Diyarbakır’ da yaşı kemale ermiş kişilere sorduğumuzda İçkaleden Sur Burçlarında nöbet tutan askerlerin nöbet değişimlerini alt geçitlerden yaptıkları söylenir. 

Diyarbakır’daki bu yeraltı oluşumunun güzergahı kaynaklarda şöyle anlatılır;  Fiskaya–Çiftkap-Urfa kapı bir güzergah; Melik Ahmet-Urfa kapı bir güzergah; Fiskaya-Mardin kapı bir güzergah; Mardin Kapıdan da Şemsilerin kullandığı divleğe inen bir yer altı yolundan bahsediliyor. 

Osman Hamdi Bey'in eserine yansıyan Diyarbakırlıların giyim kültürü Osman Hamdi Bey'in eserine yansıyan Diyarbakırlıların giyim kültürü

İç Kale'nin altında da yaygın bir yeraltı geçitleri vardır. Vakid’nin verdiği bilgilere göre yani anlattığına göre MS.639’da Diyarbakır hükümdarı Meryem-i Dara kale fethedilince servetiyle yeraltı geçidinden Seyrantepeye ulaştığını öğreniyoruz.

YERALTI HAPİSHANESİ

Diyarbakır’daki yeraltı oluşumları genelde yol çalışmaları kazıları sırasında ortaya çıkmaktadır. Eski SSK Hastanesi, şimdiki Çocuk Hastanesinin karşısındaki, yani yanından geçen asfaltlı yolun altından Fiskaya'ya kadar inen bir hapishanenin varlığından söz ediliyor. 

Bu yeraltı hapishanesinden dolayı zaman, zaman bu güzergahtaki yolun çökmesine neden olduğu da görülmüştür. Bu hapishanenin kapısı Fiskaya'daki bir evin içinde olması muhtemeldir. Buranın mukimi, yani bu evin sahibi bu hapishaneye evinin içindeki kapısını açıp girmekte ve depo olarak kullandığı ihtimaller arasındadır.

Bunun ortaya çıkarılması gerekir. Ortaya çıkmaması kentin turizmi adına büyük kayıp olduğunu söyleyebiliriz.

İSKENDER PAŞA KONAĞI'NDAN FİSKAYA'YA AÇILAN GEÇİT

İskender Paşa, 1551 yılında Erzurum Beylerbeyliği'ne tayin olur. Bu görevi ifa ederken Ardanuç Kalesi'ni alır, Ardahan ve çevresini fetheder. Narman Kalesi'ni de kansız zapt eden İskender Paşa’ya, bundan sonra Diyarbakır Beylerbeyliği verilir. 

Paşa, Diyarbakır Valiliği'nde bulunduğu sırada diğer görev yerlerinde yaptığı gibi çeşitli hayır işlerini sürdürür. Diyarbakır’da İskender Paşa Camii'ni yaptıran Paşa, bir hamam ve o zaman un fabrikası görevini gören beş değirmen, bir köşk yaptırmış, Hamravat Suyu'nun şehre akmasını sağlamıştır. 

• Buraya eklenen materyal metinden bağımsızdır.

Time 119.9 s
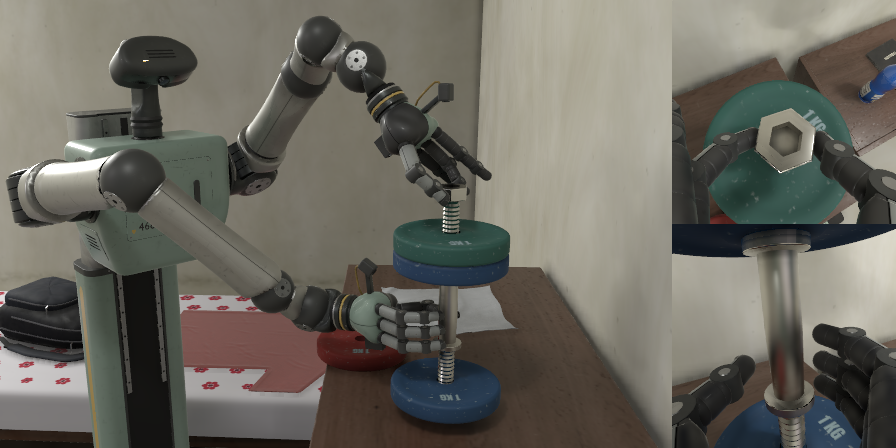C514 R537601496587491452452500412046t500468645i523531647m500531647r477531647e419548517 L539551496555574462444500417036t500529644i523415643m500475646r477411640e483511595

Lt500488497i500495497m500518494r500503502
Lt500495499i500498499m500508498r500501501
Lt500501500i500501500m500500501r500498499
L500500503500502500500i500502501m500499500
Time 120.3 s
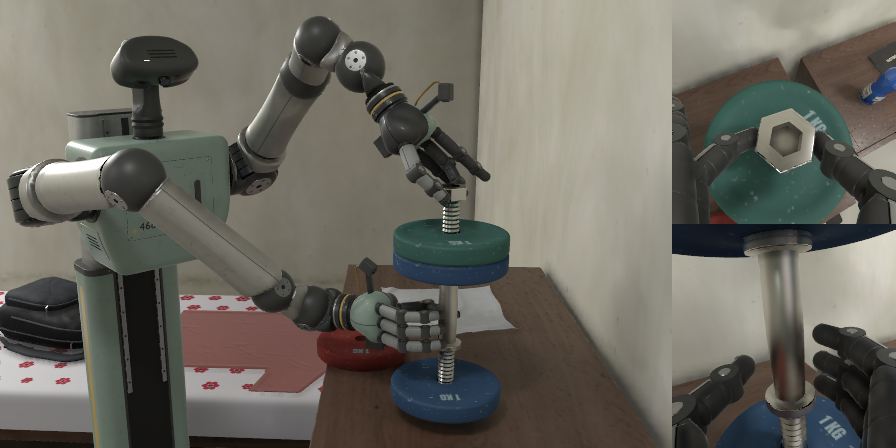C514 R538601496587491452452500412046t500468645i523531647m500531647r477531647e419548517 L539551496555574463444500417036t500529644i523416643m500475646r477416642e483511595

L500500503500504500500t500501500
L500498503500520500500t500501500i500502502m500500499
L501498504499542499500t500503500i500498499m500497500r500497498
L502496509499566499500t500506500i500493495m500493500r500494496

İskender Paşa’nın yaptırdığı ve yazlık olarak kullandığı bu köşkün Fiskaya'da Dicle Nehrine hakim bir konumda olduğu tahmin ediliyor. Çünkü İskender Paşa, günümüzde müze olarak kullanılan İskender Paşa Konağından Fiskayaya uzanan bir yeraltı geçidinden bu yazlık köşke fayton ile zaman zaman ailesiyle bu geçitten pikniğe gittiklerini İskender Paşa torunları da teyit ediyor.

Halen Diyarbakır'da yaşayan, İskenderoğullarının torunlarıyla yapılan görüşmede büyük ninelerinin İskender Paşa Konağı'ndan yeraltı yoluyla Fiskkaya'ya pikniğe gittiğini ifade etmişlerdir..

Bu açıklamayı değerlendirdiğimizde, Bu yer altı geçidinin bir kanalizasyon olduğunu söyleyenlerin tezini çürütmüş oluyor. Bence de bu yeraltı oluşumu kanalizasyon değildir, bir yeraltı geçididir. 

Bu geçidin son derece geniş, bazalt taşlarıyla kaplı, kavisli ters, u şeklinde bir geçit olduğu da söylenmektedir. Ayrıca Urfa Kapı'dan Balıkçılarbaşı’na  uzanan Melik Ahmet Caddesinde yapılan yol çalışmalarında ortaya çıkan bir yer altı oluşumunda odalar ve kapılardan bahsedilmektedir. Bu kazı çalışmaları sırasında çıkan altın sikkelerin yağmaya gittiği halen hatırımızdadır.